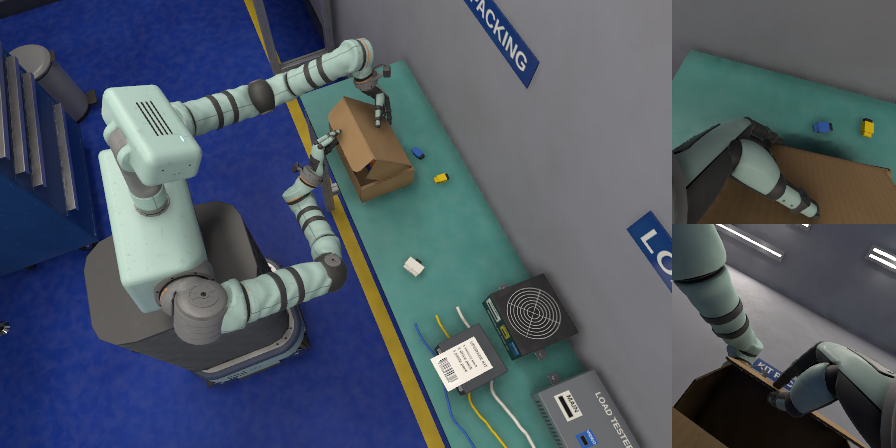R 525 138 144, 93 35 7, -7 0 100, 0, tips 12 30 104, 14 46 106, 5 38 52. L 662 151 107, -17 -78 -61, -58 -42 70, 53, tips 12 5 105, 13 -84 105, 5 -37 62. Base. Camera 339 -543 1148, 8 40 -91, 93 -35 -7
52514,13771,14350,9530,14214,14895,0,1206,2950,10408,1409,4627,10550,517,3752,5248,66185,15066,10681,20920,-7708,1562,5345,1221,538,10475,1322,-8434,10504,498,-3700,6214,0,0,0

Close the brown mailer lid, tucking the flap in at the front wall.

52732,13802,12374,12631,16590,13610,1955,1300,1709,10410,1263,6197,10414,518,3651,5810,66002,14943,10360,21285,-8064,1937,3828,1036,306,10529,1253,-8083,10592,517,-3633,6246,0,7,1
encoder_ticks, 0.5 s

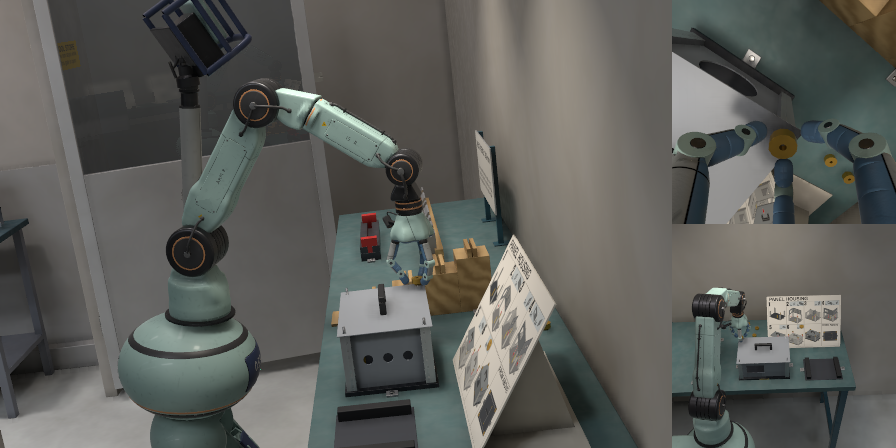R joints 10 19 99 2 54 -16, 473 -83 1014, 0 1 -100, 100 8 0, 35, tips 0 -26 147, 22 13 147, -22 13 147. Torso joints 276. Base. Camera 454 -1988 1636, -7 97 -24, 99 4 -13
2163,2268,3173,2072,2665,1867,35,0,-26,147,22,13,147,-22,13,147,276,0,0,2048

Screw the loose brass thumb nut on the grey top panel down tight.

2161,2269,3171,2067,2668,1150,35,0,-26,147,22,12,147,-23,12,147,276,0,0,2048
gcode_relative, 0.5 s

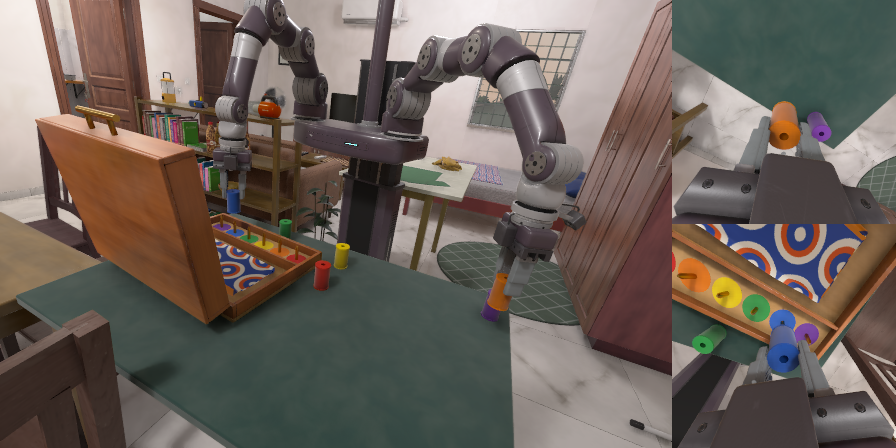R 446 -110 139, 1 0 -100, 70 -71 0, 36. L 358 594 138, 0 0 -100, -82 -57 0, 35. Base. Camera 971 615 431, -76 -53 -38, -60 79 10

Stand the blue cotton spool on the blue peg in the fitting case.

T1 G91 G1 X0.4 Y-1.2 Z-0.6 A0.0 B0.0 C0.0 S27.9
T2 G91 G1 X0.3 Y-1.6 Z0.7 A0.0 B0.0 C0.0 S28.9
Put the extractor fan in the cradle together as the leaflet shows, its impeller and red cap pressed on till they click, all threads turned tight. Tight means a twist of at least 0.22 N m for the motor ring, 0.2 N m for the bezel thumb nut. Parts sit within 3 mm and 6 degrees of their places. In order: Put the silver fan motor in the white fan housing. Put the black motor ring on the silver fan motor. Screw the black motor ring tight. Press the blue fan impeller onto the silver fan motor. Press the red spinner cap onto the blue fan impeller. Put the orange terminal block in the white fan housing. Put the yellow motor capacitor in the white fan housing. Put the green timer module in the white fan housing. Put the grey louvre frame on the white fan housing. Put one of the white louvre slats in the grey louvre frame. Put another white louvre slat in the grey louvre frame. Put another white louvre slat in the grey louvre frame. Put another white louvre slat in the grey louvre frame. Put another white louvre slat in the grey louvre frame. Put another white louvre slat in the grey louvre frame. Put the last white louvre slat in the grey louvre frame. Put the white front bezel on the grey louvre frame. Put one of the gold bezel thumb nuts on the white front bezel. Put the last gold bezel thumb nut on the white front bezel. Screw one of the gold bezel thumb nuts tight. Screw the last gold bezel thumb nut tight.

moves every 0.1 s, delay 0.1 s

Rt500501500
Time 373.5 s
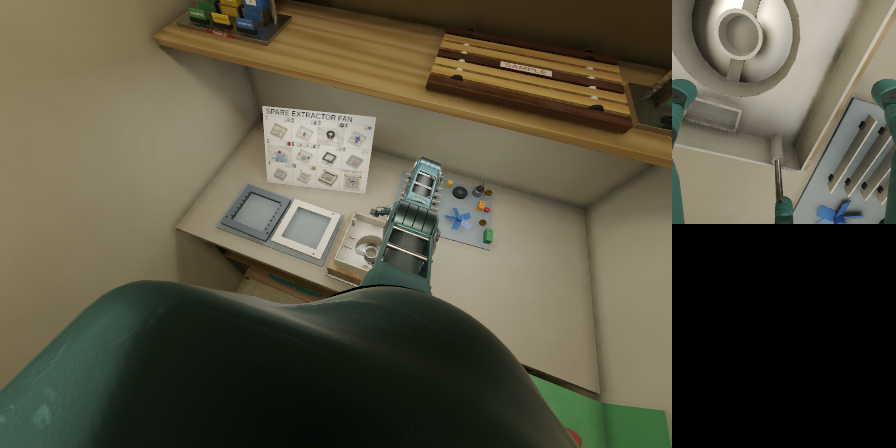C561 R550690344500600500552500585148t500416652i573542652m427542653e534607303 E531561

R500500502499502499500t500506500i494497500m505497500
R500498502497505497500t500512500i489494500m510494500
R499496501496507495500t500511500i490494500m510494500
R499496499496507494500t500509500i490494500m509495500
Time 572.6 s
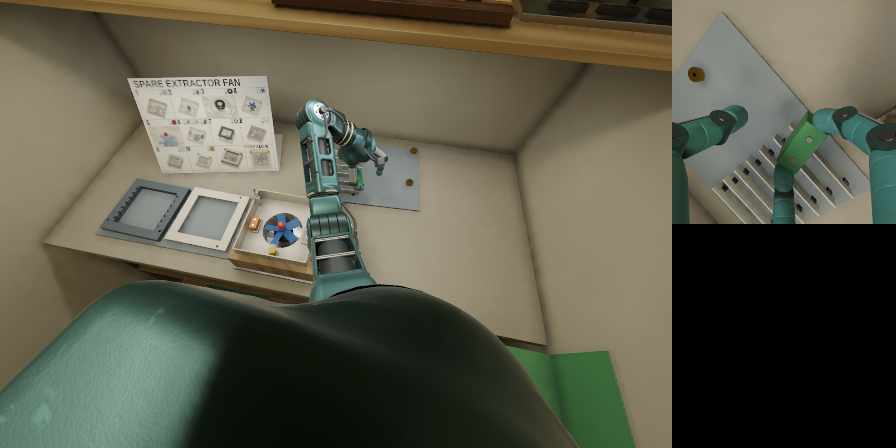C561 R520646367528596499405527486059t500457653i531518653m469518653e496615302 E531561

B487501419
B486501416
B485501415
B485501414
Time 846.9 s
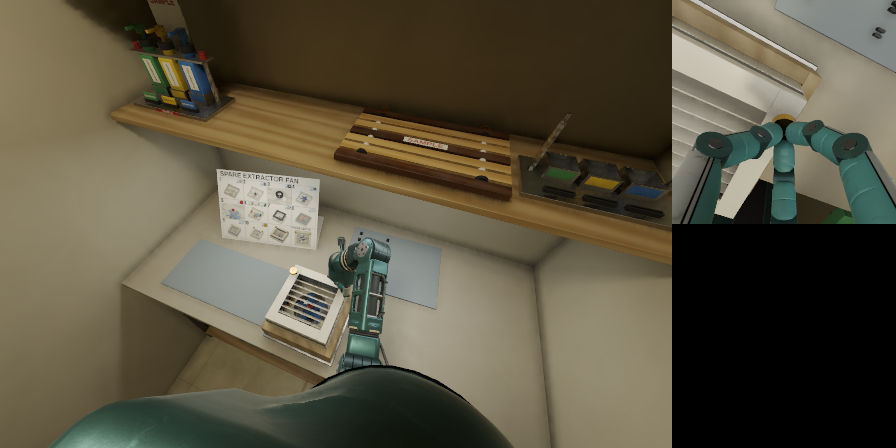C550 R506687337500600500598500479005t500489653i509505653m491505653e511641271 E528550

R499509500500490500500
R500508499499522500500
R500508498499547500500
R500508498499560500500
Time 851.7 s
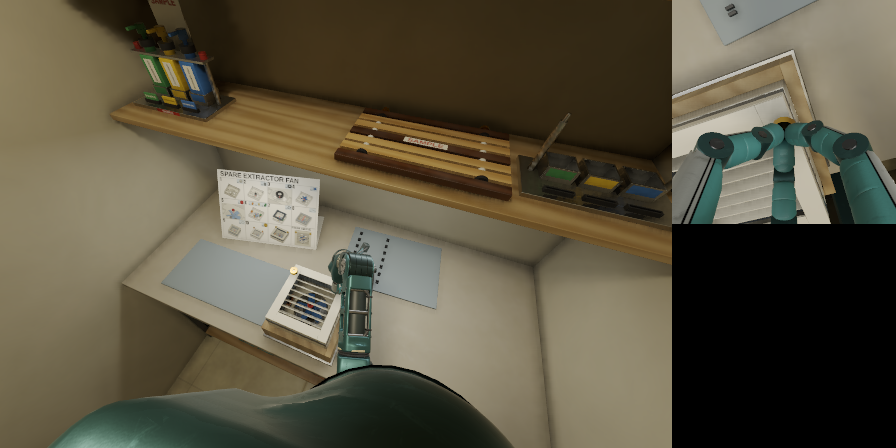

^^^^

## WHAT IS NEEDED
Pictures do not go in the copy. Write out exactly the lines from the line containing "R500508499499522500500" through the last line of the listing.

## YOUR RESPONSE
R500508499499522500500
R500508498499547500500
R500508498499560500500
Time 851.7 s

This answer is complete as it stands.